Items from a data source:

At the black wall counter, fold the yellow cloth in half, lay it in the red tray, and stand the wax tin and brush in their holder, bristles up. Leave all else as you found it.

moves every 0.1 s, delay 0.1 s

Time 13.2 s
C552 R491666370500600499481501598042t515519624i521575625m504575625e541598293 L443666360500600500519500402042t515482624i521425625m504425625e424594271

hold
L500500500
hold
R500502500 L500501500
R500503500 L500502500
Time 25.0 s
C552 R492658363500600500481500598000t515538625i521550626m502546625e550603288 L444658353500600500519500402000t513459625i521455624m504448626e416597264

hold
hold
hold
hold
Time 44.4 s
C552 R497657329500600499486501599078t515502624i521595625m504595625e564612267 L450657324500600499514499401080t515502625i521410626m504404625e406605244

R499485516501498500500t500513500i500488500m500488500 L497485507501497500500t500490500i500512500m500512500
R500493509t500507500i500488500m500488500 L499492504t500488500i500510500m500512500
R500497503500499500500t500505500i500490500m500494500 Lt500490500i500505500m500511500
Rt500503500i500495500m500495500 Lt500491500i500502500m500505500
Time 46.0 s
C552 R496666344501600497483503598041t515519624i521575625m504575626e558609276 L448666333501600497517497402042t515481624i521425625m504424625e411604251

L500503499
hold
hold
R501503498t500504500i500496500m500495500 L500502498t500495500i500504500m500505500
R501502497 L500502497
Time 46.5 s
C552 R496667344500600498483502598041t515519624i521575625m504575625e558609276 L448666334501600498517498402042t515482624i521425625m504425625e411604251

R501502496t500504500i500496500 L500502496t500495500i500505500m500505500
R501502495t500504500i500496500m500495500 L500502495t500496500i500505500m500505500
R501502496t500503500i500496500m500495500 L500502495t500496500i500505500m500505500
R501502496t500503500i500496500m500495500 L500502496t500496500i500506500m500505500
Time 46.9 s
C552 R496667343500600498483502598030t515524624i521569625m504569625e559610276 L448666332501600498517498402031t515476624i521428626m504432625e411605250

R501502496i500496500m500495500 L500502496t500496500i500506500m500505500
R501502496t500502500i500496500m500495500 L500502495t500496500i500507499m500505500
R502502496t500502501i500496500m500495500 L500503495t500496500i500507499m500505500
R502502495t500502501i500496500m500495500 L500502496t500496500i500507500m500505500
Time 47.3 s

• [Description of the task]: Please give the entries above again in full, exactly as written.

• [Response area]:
At the black wall counter, fold the yellow cloth in half, lay it in the red tray, and stand the wax tin and brush in their holder, bristles up. Leave all else as you found it.

moves every 0.1 s, delay 0.1 s

Time 13.2 s
C552 R491666370500600499481501598042t515519624i521575625m504575625e541598293 L443666360500600500519500402042t515482624i521425625m504425625e424594271

hold
L500500500
hold
R500502500 L500501500
R500503500 L500502500
Time 25.0 s
C552 R492658363500600500481500598000t515538625i521550626m502546625e550603288 L444658353500600500519500402000t513459625i521455624m504448626e416597264

hold
hold
hold
hold
Time 44.4 s
C552 R497657329500600499486501599078t515502624i521595625m504595625e564612267 L450657324500600499514499401080t515502625i521410626m504404625e406605244

R499485516501498500500t500513500i500488500m500488500 L497485507501497500500t500490500i500512500m500512500
R500493509t500507500i500488500m500488500 L499492504t500488500i500510500m500512500
R500497503500499500500t500505500i500490500m500494500 Lt500490500i500505500m500511500
Rt500503500i500495500m500495500 Lt500491500i500502500m500505500
Time 46.0 s
C552 R496666344501600497483503598041t515519624i521575625m504575626e558609276 L448666333501600497517497402042t515481624i521425625m504424625e411604251

L500503499
hold
hold
R501503498t500504500i500496500m500495500 L500502498t500495500i500504500m500505500
R501502497 L500502497
Time 46.5 s
C552 R496667344500600498483502598041t515519624i521575625m504575625e558609276 L448666334501600498517498402042t515482624i521425625m504425625e411604251

R501502496t500504500i500496500 L500502496t500495500i500505500m500505500
R501502495t500504500i500496500m500495500 L500502495t500496500i500505500m500505500
R501502496t500503500i500496500m500495500 L500502495t500496500i500505500m500505500
R501502496t500503500i500496500m500495500 L500502496t500496500i500506500m500505500
Time 46.9 s
C552 R496667343500600498483502598030t515524624i521569625m504569625e559610276 L448666332501600498517498402031t515476624i521428626m504432625e411605250

R501502496i500496500m500495500 L500502496t500496500i500506500m500505500
R501502496t500502500i500496500m500495500 L500502495t500496500i500507499m500505500
R502502496t500502501i500496500m500495500 L500503495t500496500i500507499m500505500
R502502495t500502501i500496500m500495500 L500502496t500496500i500507500m500505500
Time 47.3 s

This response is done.